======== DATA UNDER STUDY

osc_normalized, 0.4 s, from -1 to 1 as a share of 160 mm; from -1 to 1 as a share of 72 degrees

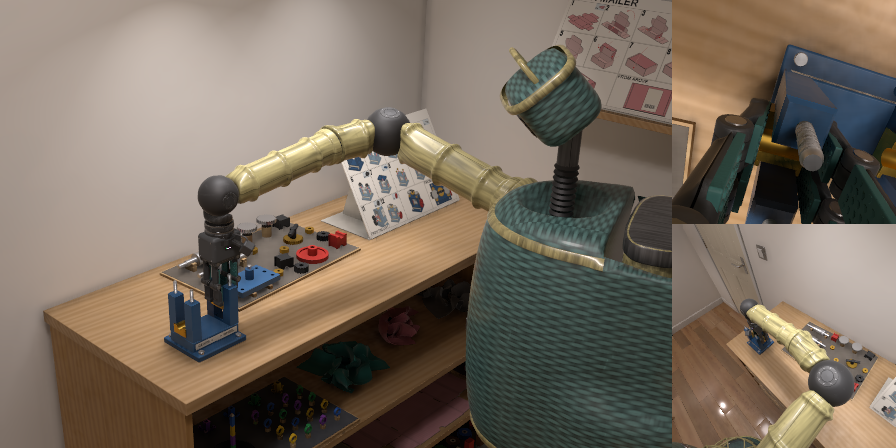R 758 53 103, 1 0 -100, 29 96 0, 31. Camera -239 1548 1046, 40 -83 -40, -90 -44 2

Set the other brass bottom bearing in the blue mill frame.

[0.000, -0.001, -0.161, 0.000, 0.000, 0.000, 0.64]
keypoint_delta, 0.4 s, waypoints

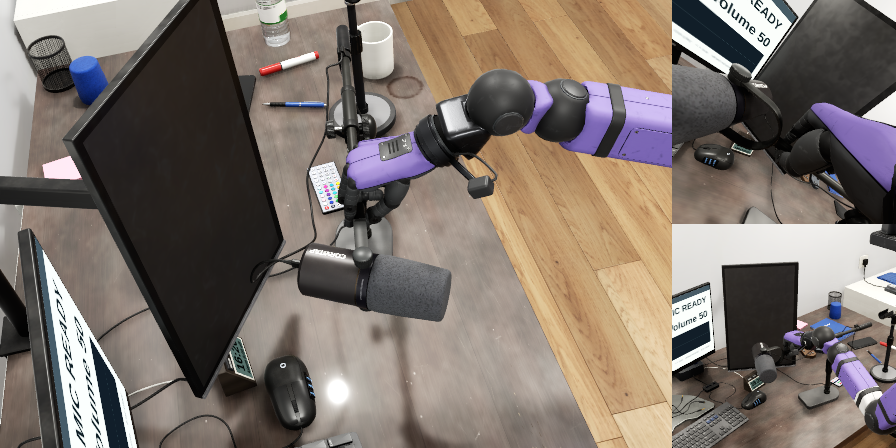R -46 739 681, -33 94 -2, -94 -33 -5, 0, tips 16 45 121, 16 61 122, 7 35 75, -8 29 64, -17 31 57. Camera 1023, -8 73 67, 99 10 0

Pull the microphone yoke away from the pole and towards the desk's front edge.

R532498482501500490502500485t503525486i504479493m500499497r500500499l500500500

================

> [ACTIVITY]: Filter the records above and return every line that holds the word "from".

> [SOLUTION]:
osc_normalized, 0.4 s, from -1 to 1 as a share of 160 mm; from -1 to 1 as a share of 72 degrees
Pull the microphone yoke away from the pole and towards the desk's front edge.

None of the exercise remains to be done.